Authorization extension for axum to protect your endpoints.

Crates.io Downloads Badge crates.io Documentation Apache 2.0 or MIT licensed

To check user access to specific services, you can use built-in proc-macro or manual.

The library can also be integrated with third-party solutions (e.g. jwt-middlewares).

How to use

  1. Declare your own authority extractor

The easiest way is to declare a function with the following signature (trait is already implemented for such Fn):

use axum::extract::Request;
use axum::response::Response;

// You can use custom type instead of String
pub async fn extract(req: &mut Request) -> Result<HashSet<String>, Response>
  1. Add middleware to your application using the extractor defined in step 1
Router::new()
    .route("/endpoint", get(your_handler))
    .layer(GrantsLayer::with_extractor(extract));

Steps 1 and 2 can be replaced by custom middleware or integration with another libraries.

  1. Protect your endpoints in any convenient way from the examples below:

Example of proc-macro way protection

#[get("/secure")]
#[protect_axum::protect("OP_READ_SECURED_INFO")]
async fn macro_secured() -> &'static str {
    return "Hello, World!";
}
Example of ABAC-like protection and custom authority type

Here is an example using the ty and expr attributes. But these are independent features.
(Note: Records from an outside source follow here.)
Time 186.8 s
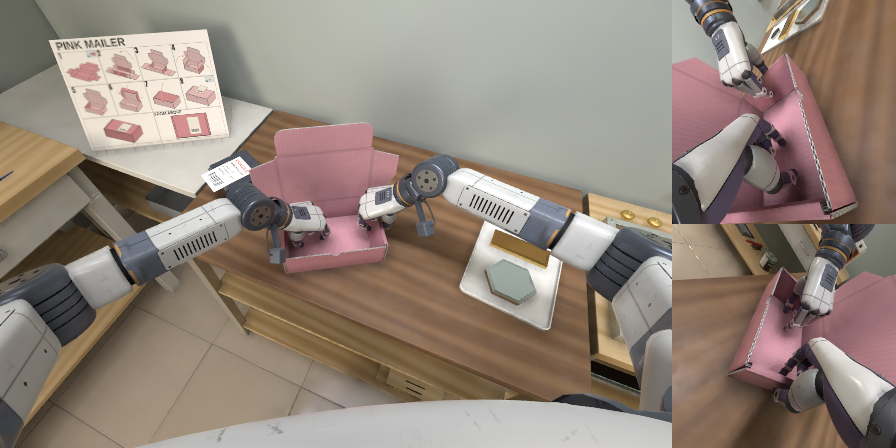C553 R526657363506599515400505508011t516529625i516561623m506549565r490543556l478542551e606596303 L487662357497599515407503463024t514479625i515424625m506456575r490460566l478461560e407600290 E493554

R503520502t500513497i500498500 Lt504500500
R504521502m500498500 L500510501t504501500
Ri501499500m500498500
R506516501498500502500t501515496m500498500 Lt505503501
expr allows you to include some checks in the macro based on function params, it can be combined with authorities by using all/any.

ty allows you to use a custom type for th authorities (then the middleware needs to be configured). Take a look at an enum-role example

use enums::Role::{self, ADMIN};
use dto::User;

#[get("/info/{user_id}")]
#[protect_axum::protect("ADMIN", expr = "user_id.into_inner() == user.id", ty = "Role")]
async fn macro_secured(Path(user_id): Path<i32>, Json(user): Json<User>) -> &'static str {
    "some secured response"
}

#[post("/info/{user_id}")]
#[protect_axum::protect(any("ADMIN", expr = "user.is_super_user()"), ty = "Role")]
async fn admin_or_super_user(Path(user_id): Path<i32>, Json(user): Json<User>) -> &'static str {
    "some secured response"
}

Example of manual way protection

use protect_axum::authorities::{AuthDetails, AuthoritiesCheck};

async fn manual_secure(details: AuthDetails) -> &'static str {
    if details.has_authority(ROLE_ADMIN) {
        return "ADMIN_RESPONSE";
    }
    "OTHER_RESPONSE"
}

You can find more examples in the git repository folder and documentation.